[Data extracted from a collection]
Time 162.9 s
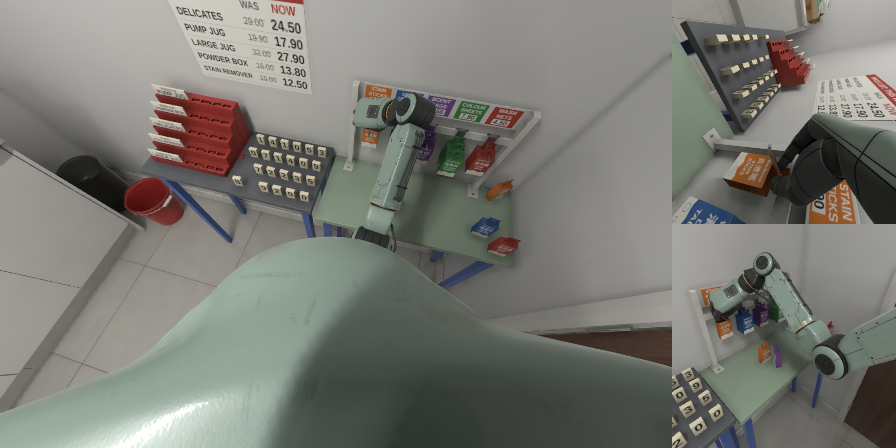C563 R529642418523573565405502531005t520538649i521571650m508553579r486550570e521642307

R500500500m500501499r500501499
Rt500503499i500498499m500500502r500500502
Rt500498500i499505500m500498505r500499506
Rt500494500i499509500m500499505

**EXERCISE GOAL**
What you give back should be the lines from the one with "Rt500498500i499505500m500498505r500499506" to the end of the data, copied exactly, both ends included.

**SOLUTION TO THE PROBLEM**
Rt500498500i499505500m500498505r500499506
Rt500494500i499509500m500499505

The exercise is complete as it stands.